Use the official PaddleOCR repository to run single-image inference with this
release model.

1. Clone PaddleOCR and move into the repository root.
   ```bash

   git clone https://github.com/PaddlePaddle/PaddleOCR.git

   cd PaddleOCR

   ```
2. Install dependencies.
   ```bash

   pip install paddlepaddle  # or paddlepaddle-gpu

   pip install safetensors pillow opencv-python pyyaml

   ```
3. Copy `test.py` and `en_dict.txt` from this release folder into the
   PaddleOCR repository root.
4. Place `model.safetensors` in the PaddleOCR repository root (or specify the
   path via `--weights`).
5. Run inference on a single image.
   ```bash

   python test.py \

     --image_path path/to/plate_crop.jpg \

     --weights model.safetensors \

     --device gpu

   ```
6. Run inference on a directory of images.
   ```bash

   python test.py \

     --image_path path/to/plate_crops/ \

     --weights model.safetensors \

     --device gpu \

     --output_json results.json

   ```

## Architecture Details

| Component | Value |
| --- | --- |
| Framework | PaddlePaddle / PP-OCRv5 |
| Backbone | PPHGNetV2_B4 |

| Head | MultiHead (CTCHead + NRTRHead) |

| Input shape | 3 x 48 x 320 |

| Character set | 0-9, A-Z, a-z, space (63 classes) |

| Max text length | 25 |

| Parameters | 37.3M |

| Export format | SafeTensors (from PaddlePaddle params) |



## Summary



We present a practical, data-centric ANPR framework that achieves

production-grade accuracy on Indian license plates without reliance on large

manually annotated datasets or frontier model scale.
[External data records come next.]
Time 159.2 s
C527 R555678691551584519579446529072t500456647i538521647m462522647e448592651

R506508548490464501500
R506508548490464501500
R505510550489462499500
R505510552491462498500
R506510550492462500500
The same PP-OCRv5

architecture scores 57.96% out-of-the-box and 98.42% after our data

engineering pipeline --- demonstrating that the data, not the model, is the
primary driver of performance in domain-specific OCR.

Users who want to test their own models on our validation set can do so in our
[Hugging Face Space](https://huggingface.co/spaces/uv124/license-plate-ocr-benchmark).
Support for submitting `.bin` files for testing in our internal systems will be
added soon, and the link for that submission flow will be updated shortly.